How to Find Winning Ads on Meta Ad Library (and Steal the Angles)
A step-by-step guide to finding winning ads on Meta Ad Library, spotting the patterns that make them work, and adapting the angles for your own brand.

Meta Ad Library is the most underused research tool in paid social. It shows you every active ad from every advertiser on Meta, for free, with no login required. Used well, it gives you a near-real-time view of what is working in your category so you can skip weeks of testing and borrow proven angles. The catch: most people open it, scroll for five minutes, and bounce. This guide shows you how to use it properly.

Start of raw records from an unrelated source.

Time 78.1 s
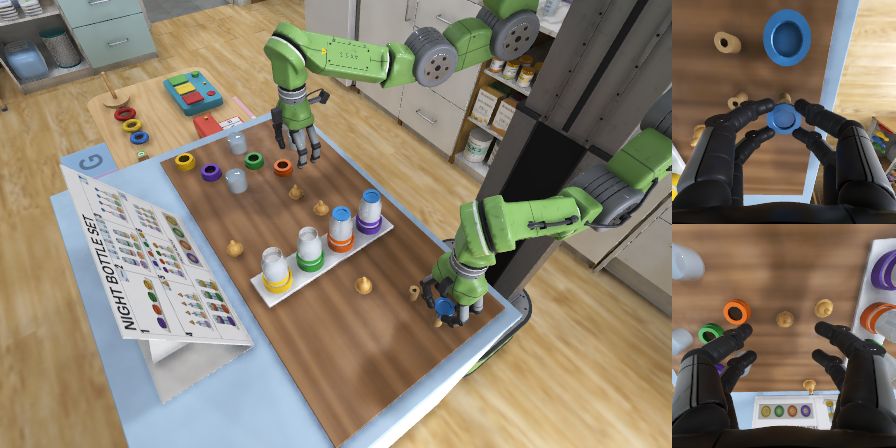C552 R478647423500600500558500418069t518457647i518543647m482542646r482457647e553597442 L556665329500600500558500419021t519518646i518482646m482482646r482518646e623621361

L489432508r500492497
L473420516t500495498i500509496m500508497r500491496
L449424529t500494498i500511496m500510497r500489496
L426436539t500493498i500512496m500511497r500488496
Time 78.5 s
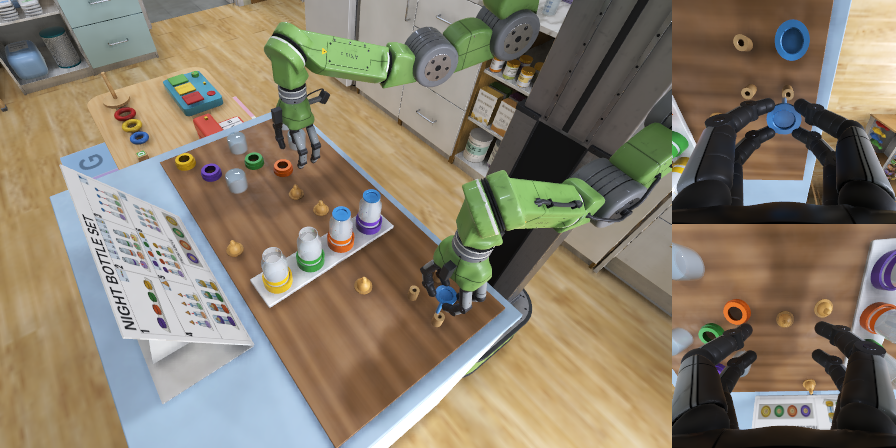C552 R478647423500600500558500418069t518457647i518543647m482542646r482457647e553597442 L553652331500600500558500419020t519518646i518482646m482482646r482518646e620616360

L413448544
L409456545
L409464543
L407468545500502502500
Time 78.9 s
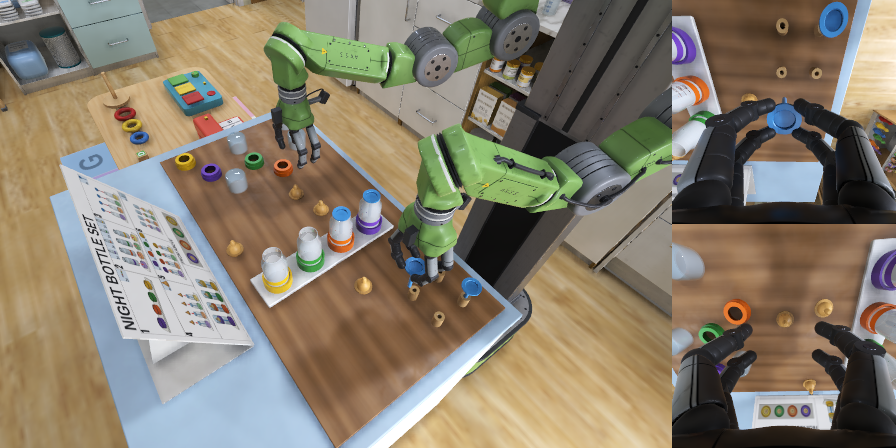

What Meta Ad Library Actually Shows You
Ad Library shows every ad currently running from a Facebook or Instagram page, across every placement. For brands in the EU, it also shows targeting and reach data. Everywhere else, it shows the creative and the start date—but that is still enough to spot winners. The trick is knowing which signals predict performance.
The single most useful signal: how long an ad has been running. Brands kill losing ads fast. An ad that has been live for 30+ days is almost certainly profitable for them. An ad that has been live for 60+ days is a proven ad creative winner. Sort by start date and everything else gets easier.
Step 1: Build Your Competitor List
Don't start with Ad Library—start with a list. Write down 10 direct competitors, 10 adjacent brands (same customer, different product), and 5 brands you admire outside your category for creative inspiration. Twenty-five advertisers is enough to build a solid angle library without overwhelming yourself.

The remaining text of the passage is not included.